它摸出乾坤書頁來擦眼睛,卻不料書頁一個閃身竄出了丹田空間,氐土貉慢了半步沒揪住,見連個破紙都嫌棄自己,抱著尾巴黯然傷。

乾坤書頁破體而去,卷了一物歸來。石子礫見不過是片兩指寬的紙頁,比乾坤書頁小了六分之五還多,納悶問:“你還有兄弟?”兩者氣息極為相近,怕出自同源。

“我不記得了,但它確與我曾為一體,這是源之間的吸引。”乾坤書頁頗為激動,浮現一行又一行的字,“只是它比我小許多,其上並無我原主親筆書畫,怕只是殘頁。”

石子礫了然,很可能最開始的法寶是書,他拿到的是整的一頁,那十二個怪物拿到了半片,另半片也不知是毀了還是落入他人手中,更不知這書究竟有幾頁。

他並不相信隨便出門一趟就能碰到乾坤書頁的同源,眼睛一亮:“會不會召喚我來洞庭的法寶,也是你兄弟?”

石子礫很激動,他還以為就是一錘子買賣,想不到竟然是個長期收集游戲,法寶好不好用另說,關鍵是好玩啊!

乾坤書頁不答,將小兄弟攏在自己身邊,合成一個疊頁:“它太小了,沒有形成自主意識,但仍可當法寶一用。你近來已有所得,當靜心感悟提煉自己的道韻了。”

昨天石子礫跟封郁視頻聊天時,也聽他提了這意思。封郁人是凝魄初期便在捕捉演化道韻,他擬等石子礫鞏固了凝魄初期的境界後便告知他,誰料師弟走得比較急,直接跳到了凝魄中期。

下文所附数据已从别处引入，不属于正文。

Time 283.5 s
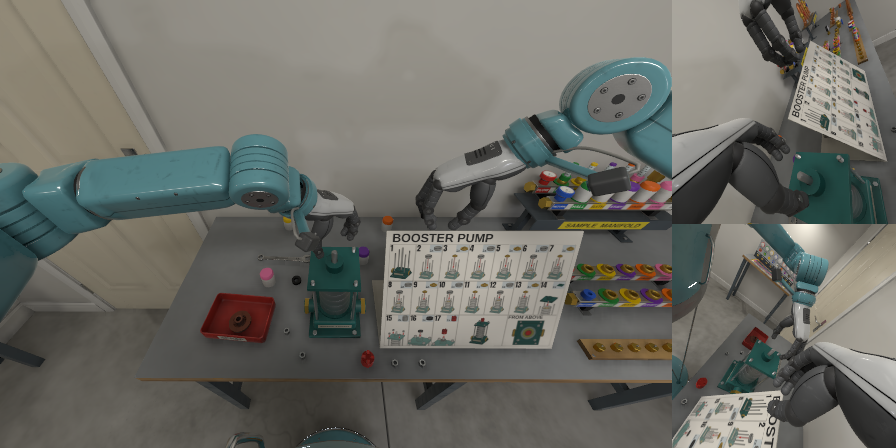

石子礫正待應下,冷不丁鼠大驟然躁動不安,小爪子搭在他兩邊鎖骨上拍打著,唧唧叫個不住。

那十二個強盜都死成飛灰了,怕啥還?他正納悶著,便瞧見幽深的湖水深處,密密麻麻一片銀光上升而來。

他扭頭要跑,便聽一聲喝令:“投!”那銀光處便有萬桿長矛,齊射而來。

石子礫叫一句“九牛一毛!”,把自己變作毫毛大小,見那金紅色的漂亮老鼠傻呆呆漂浮在海水中,忙改口:“二毛二毛,九牛二毛!”

那長矛雖有些準頭,可也斷不能隔著千米擊中兩根牛毛,喝令之人又指揮了幾輪投刺,俱都未傷到他們分毫。

石子礫搓法球搓得法力枯竭,又變小二人後便只顧喘氣。鼠大法力卻很充沛,拽著石子礫也不向上游動,他們肉身太小,跑的速度連帶著就慢了,只專心躲避四下攻擊。

那片銀光很快逼至近前,卻是數不清的蝦兵蟹將,人人身背一大包長矛備用,扔了一輪再拿新的。

石子礫甚至還瞧見隊末有個小蝦兵,生得比旁的蝦兵肥美些,拿著長矛投之前幾經猶豫,一臉的“老子舍不得啊”,終於忍不住啃了一口,把矛尖咬掉嚼嚼咽下去了,把光禿禿的桿子扔過來。

這是什麽操作?石子礫撤掉了言靈術,恢覆真身,攔下了一根長矛嗅嗅,一股甜滋滋的味道隨著海水蕩來。他大著膽子咬了一口,臥槽,是蜂蜜味的餅幹,撞在身上也自行折斷了,這點小沖擊力,對修士來說不痛不癢的。

他手一伸,抓了好多,給鼠大塞了一根,吃得不亦樂乎,沖圍上來的蝦兵蟹將們揮揮手:“這麽客氣,怎麽還送見面禮?”

為首指揮的是個攢八字胡的烏龜,就是動畫片中典型的龜丞相模樣,帶著烏紗帽,身著紫紅色騷氣縣官服,背上有個白色的圈,寫個黑色的“丞”字。

他身子小小,兩手擡著腰間的寬腰帶,溜溜達達繞著石子礫二人轉圈,嘖嘖有聲:“敢破壞洞庭湖生態環境,罰你們勞動改造十年。”

自有兩個大黑螃蟹走上來,拿著繩子要捉人。

這不是真繩子,而是繩狀橡皮果糖,石子礫都笑了,奇道:“我不過在湖面上放了個大煙花禮炮,你們往洞庭湖裏扔了多少餅幹?縱使餅幹會融化,不怕湖裏生物得糖尿病、肥胖癥?”

“洞庭是我家,關愛靠大家。”烏龜一揮手,上萬蝦兵蟹將如狼似虎般散開,轉眼將長矛餅幹撿吃得幹幹凈凈。

那只最開始偷嘴的胖蝦米還搖擺著肥屁股湊了過來,石子礫警惕地瞪了他一眼,急忙把手裏攥著的半截長矛餅幹三兩口吃掉了。

龜丞相展示了一番洞庭湖蝦米和螃蟹的好胃口後,突然脖子一伸,繞著石子礫嗅了嗅,深深看了他二人一眼,側身做了個請的手勢:“兩位好福氣,洞庭湖主有請。”